Os dois bancos prevêem usar a reserva de provisões genéricas que dispõem em seus balanços antes da deterioração do seu portfólio de empréstimos. Isso irá ajudá-los a proteger os seus lucros.
Em uma conferência organizada pelo banco de investimento Merrill Lynch, em Londres, Goirigolzarri indicou que o BBVA poderia começar a fazer uso de suas provisões genéricas no último trimestre de 2008, quando a ratio de créditos morosos poderia estar mais próxima de 2%, em comparação com 1,15% do primeiro semestre do ano.
No final de junho, o BBVA acumulou algumas provisões genéricas de 5,8 bilhões de euros, com uma perda esperada de 1,9 bilhões. Estas provisões são um fundo de reserva que os bancos espanhóis têm acumulado ao longo dos anos renunciando parte dos lucros para cobertura de eventuais perdas futuras. Atribuem-se ao simples fato de conceder créditos, sem dar sinais de morosidade.
Quando a morosidade atinge um determinado nível, as entidades podem começar a reduzir o fundo de reservas estacionado no balanço financeiro para cobri-los, sem que o benefício seja afetado. Quando acabar as provisões genéricas, a morosidade começará a afetar diretamente o benefício.
Goirigolzarri destacou, ainda, que o BBVA tem mais valia latente (ativos cujo valor de mercado é superior ao custo registrado no balanço) por valor de 2,7 bilhões.
O Popular, por sua vez, conta com 1,6 bilhões de euros em provisões genéricas, explicou Higuera. "Se esta situação piorar, o Popular poderá utilizar provisões de 1,1 bilhões de euros".

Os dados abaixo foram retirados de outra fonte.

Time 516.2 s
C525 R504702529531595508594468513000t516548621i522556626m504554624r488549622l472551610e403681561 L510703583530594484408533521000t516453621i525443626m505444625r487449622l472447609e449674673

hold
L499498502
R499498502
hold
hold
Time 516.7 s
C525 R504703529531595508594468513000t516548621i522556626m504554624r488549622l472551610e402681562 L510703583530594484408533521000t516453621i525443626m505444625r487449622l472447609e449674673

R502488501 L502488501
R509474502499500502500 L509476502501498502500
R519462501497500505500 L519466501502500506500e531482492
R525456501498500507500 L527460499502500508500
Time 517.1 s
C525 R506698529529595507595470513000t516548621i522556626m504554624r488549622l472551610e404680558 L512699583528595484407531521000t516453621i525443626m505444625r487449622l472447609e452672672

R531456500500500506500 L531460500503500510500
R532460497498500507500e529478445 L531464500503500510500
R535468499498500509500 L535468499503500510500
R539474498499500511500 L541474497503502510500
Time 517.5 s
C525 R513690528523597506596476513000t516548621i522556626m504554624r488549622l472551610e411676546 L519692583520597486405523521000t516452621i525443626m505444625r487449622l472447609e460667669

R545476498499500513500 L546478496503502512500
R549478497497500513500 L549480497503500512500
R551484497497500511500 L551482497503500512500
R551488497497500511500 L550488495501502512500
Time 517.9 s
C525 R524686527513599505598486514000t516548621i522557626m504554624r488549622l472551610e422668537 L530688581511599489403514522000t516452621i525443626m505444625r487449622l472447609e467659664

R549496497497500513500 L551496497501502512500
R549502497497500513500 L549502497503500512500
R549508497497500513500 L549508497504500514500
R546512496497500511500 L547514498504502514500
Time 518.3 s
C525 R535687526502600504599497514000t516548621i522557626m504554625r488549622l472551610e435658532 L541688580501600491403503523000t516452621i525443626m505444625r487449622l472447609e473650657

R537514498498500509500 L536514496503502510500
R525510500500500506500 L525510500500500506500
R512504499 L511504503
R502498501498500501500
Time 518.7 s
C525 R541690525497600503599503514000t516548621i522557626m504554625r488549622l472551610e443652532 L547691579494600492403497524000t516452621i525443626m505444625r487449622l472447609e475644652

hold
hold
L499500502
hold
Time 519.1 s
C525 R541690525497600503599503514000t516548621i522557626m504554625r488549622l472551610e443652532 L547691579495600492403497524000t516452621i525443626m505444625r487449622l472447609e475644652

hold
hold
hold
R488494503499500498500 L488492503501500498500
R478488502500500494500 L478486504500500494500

Além disso, Higuera disse que o Popular teria "a opção de emitir até 740 milhões de euros de instrumentos de capital (ações preferentes, sobretudo)", para reforçar seus fundos próprios. Tratar-se-ia de uma opção para reforçar o capital sem efeitos diluitivos (como por exemplo, o que teria uma ampliação de capital).
No entanto, o Popular não planeja realizar estas emissões porque sua posição de solvência é muito cômoda, segundo especificaram fontes da entidade. Se somar as provisões genéricas, a ratio de capital do Popular sobre seus ativos de risco (Tier 1) atingiria 9,3%. Segundo cálculos de Morgan Stanley, esta ratio subiria até 10,8%.
Quanto às perspectivas da economia espanhola, Goirigolzarri afirmou que "a crise imobiliária está na primeira fase", entretanto espera uma forte queda de preços das lojas na costa, ainda que nem tanto no mercado das primeiras residências. De qualquer forma, Goirigolzarri indicou que faria falta uma queda de 30% nos preços imobiliários para que sua ratio de capital baixasse 0,03%.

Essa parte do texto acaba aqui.